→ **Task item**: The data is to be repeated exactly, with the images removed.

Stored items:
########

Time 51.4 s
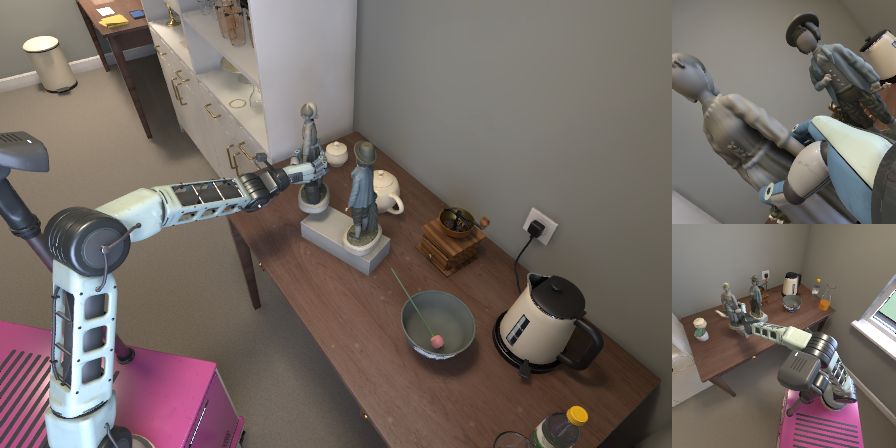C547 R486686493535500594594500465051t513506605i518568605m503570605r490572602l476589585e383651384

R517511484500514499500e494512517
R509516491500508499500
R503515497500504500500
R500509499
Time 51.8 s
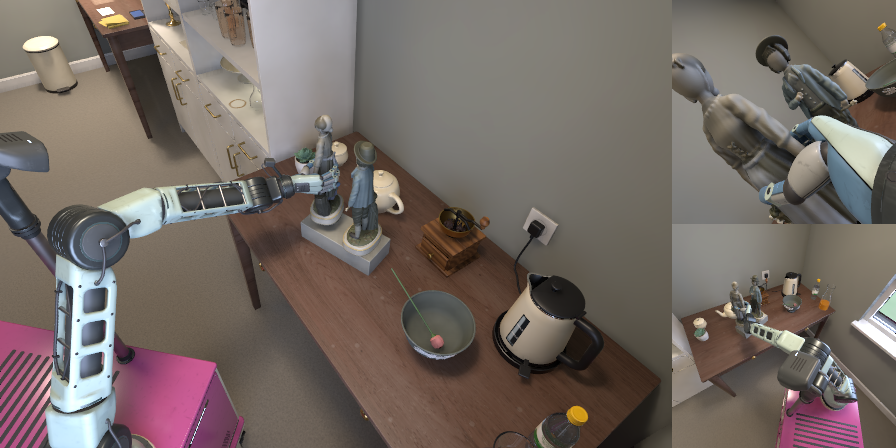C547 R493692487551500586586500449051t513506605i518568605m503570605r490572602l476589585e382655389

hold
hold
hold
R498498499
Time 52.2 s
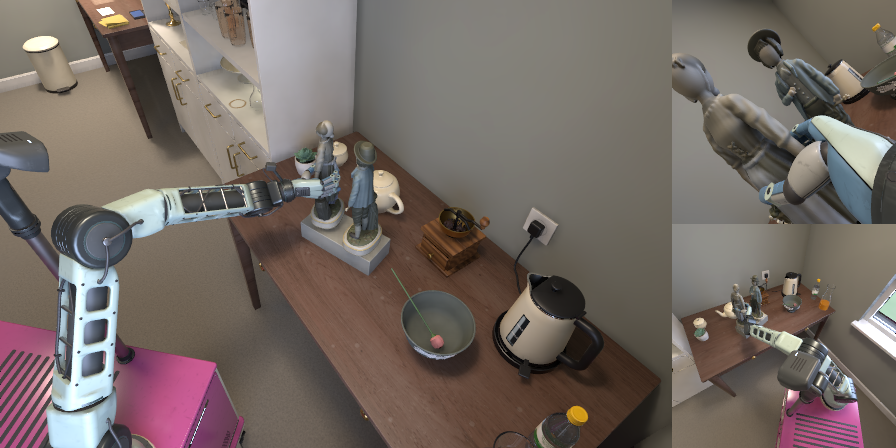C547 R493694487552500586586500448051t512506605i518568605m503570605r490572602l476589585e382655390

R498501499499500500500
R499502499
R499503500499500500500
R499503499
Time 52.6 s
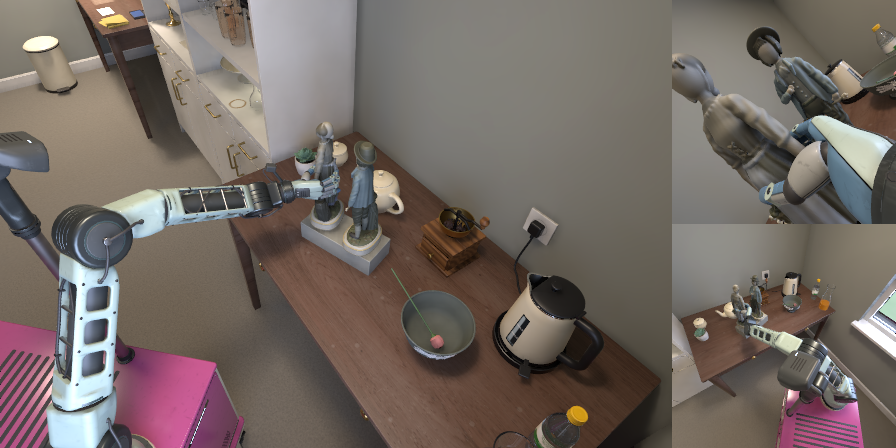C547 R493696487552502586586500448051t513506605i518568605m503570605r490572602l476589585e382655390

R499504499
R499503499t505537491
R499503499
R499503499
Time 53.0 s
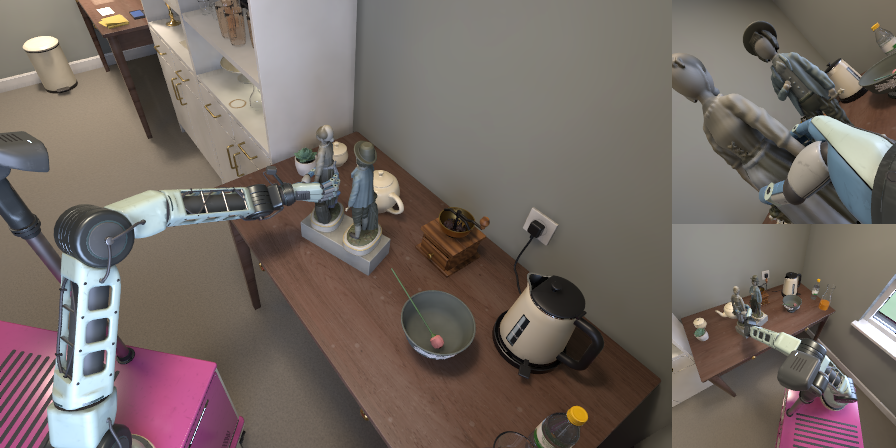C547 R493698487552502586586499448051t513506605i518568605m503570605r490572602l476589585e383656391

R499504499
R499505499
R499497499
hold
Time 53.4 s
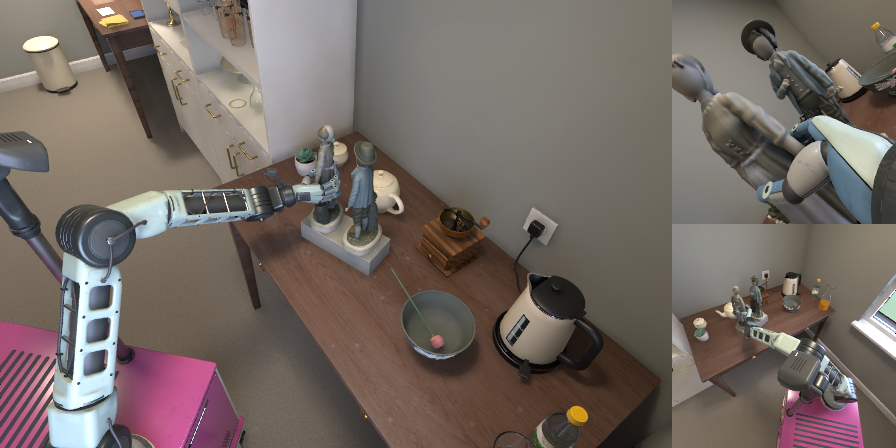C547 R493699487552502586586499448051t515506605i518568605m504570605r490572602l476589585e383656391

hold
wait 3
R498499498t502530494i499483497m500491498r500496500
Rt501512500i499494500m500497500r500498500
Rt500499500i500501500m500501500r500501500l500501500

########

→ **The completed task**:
Time 51.4 s
C547 R486686493535500594594500465051t513506605i518568605m503570605r490572602l476589585e383651384

R517511484500514499500e494512517
R509516491500508499500
R503515497500504500500
R500509499
Time 51.8 s
C547 R493692487551500586586500449051t513506605i518568605m503570605r490572602l476589585e382655389

hold
hold
hold
R498498499
Time 52.2 s
C547 R493694487552500586586500448051t512506605i518568605m503570605r490572602l476589585e382655390

R498501499499500500500
R499502499
R499503500499500500500
R499503499
Time 52.6 s
C547 R493696487552502586586500448051t513506605i518568605m503570605r490572602l476589585e382655390

R499504499
R499503499t505537491
R499503499
R499503499
Time 53.0 s
C547 R493698487552502586586499448051t513506605i518568605m503570605r490572602l476589585e383656391

R499504499
R499505499
R499497499
hold
Time 53.4 s
C547 R493699487552502586586499448051t515506605i518568605m504570605r490572602l476589585e383656391

hold
wait 3
R498499498t502530494i499483497m500491498r500496500
Rt501512500i499494500m500497500r500498500
Rt500499500i500501500m500501500r500501500l500501500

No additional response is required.